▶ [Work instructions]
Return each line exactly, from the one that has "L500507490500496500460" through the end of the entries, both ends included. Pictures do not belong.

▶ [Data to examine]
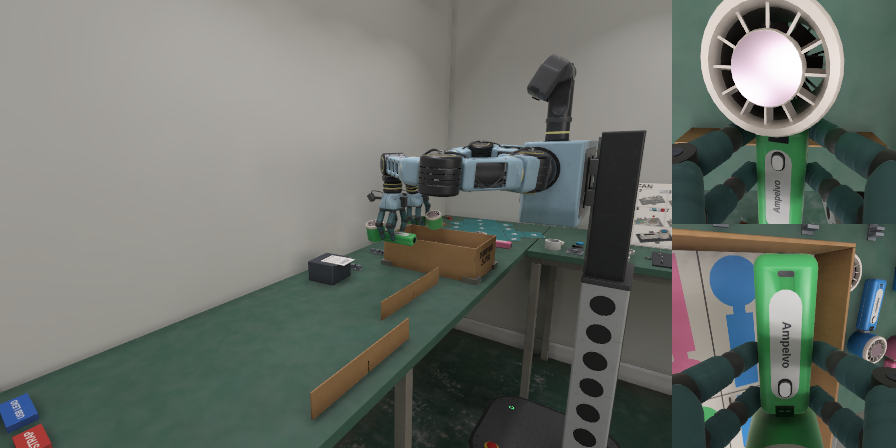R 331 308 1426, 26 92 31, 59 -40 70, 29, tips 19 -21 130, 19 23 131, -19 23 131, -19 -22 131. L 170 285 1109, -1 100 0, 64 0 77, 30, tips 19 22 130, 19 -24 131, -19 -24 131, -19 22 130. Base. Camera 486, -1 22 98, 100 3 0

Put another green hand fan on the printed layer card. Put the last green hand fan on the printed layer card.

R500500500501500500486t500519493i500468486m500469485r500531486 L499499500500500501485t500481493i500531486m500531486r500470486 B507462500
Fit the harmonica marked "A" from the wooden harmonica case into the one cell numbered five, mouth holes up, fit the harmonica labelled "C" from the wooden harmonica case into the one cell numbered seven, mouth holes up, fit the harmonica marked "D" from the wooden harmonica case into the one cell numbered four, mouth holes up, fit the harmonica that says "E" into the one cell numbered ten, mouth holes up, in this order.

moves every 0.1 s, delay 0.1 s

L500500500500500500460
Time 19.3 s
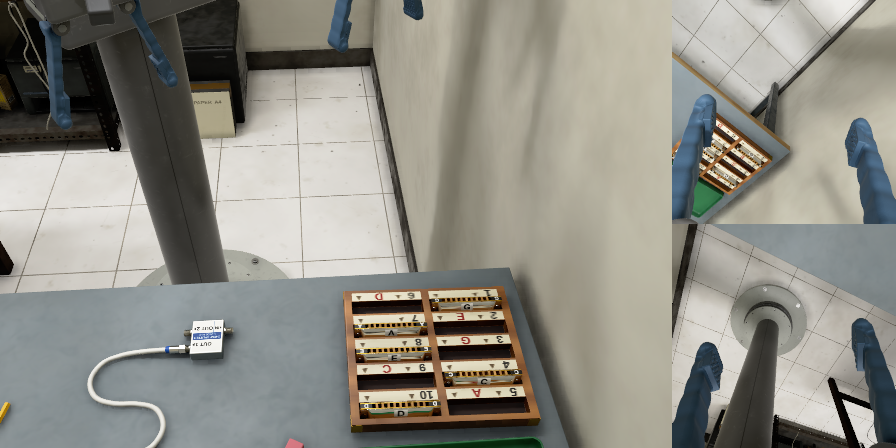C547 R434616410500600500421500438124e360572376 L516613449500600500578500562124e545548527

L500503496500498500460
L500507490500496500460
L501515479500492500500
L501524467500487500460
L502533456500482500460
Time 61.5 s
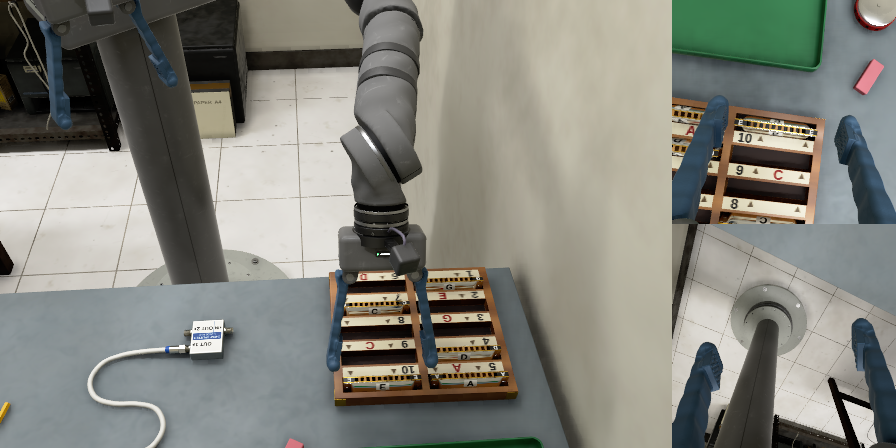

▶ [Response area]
L500507490500496500460
L501515479500492500500
L501524467500487500460
L502533456500482500460
Time 61.5 s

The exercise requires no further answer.